Abstract:The rapid growth of scholarly submissions has overwhelmed traditional peer review systems, driving the need for intelligent automation to preserve scientific rigor. While large language models (LLMs) show promise in automating manuscript critiques, their ability to synthesize high-stakes meta-reviews, which require conflict-aware reasoning and consensus derivation, remains underdeveloped.
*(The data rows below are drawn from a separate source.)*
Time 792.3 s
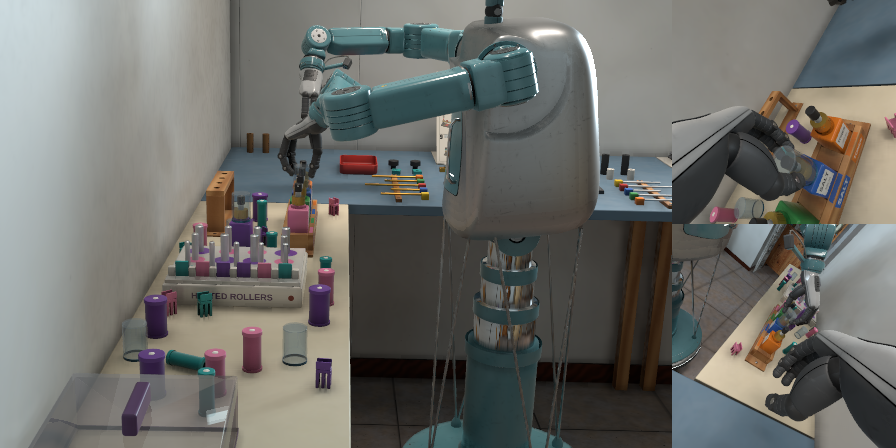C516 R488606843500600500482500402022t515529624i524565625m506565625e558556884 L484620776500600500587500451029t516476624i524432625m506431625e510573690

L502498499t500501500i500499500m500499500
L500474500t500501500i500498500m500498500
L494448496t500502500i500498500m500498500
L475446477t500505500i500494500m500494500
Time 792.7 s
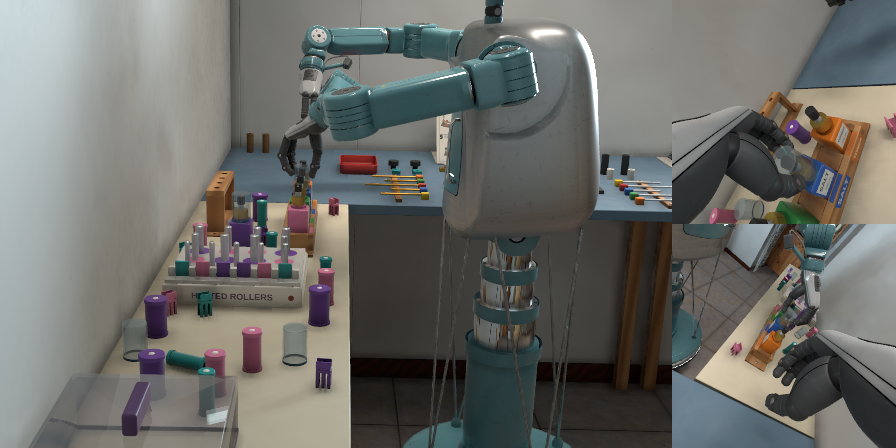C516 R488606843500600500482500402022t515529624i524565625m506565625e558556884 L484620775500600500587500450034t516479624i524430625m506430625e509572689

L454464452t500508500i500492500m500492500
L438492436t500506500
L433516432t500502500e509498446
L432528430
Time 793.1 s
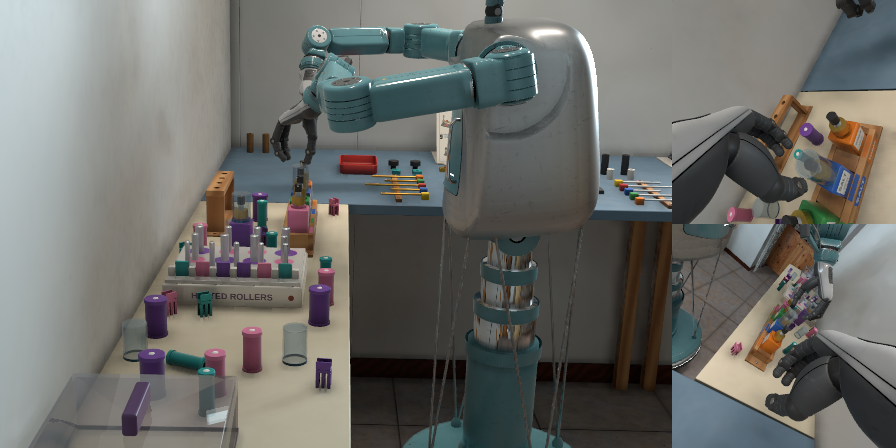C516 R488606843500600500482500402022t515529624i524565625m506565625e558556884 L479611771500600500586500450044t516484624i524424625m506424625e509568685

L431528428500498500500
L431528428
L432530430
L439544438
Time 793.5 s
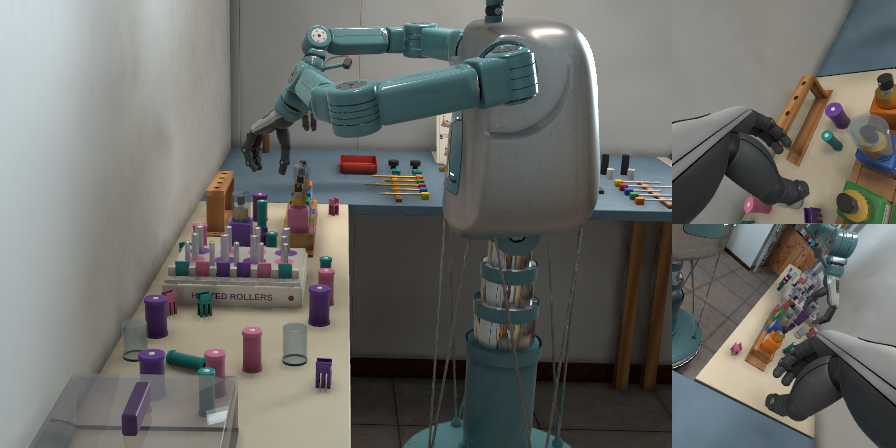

Existing methods fail to effectively handle conflicting viewpoints within differing opinions, and often introduce additional cognitive biases, such as anchoring effects and conformity bias.To overcome these limitations, we propose the Cognitive Alignment Framework (CAF), a dual-process architecture that transforms LLMs into adaptive scientific arbitrators. By operationalizing Kahneman's dual-process theory, CAF introduces a three-step cognitive pipeline: review initialization, incremental integration, and cognitive alignment.Empirical validation shows that CAF outperforms existing LLM-based methods, with sentiment consistency gains reaching up to 19.47\% and content consistency improving by as much as 12.95\%.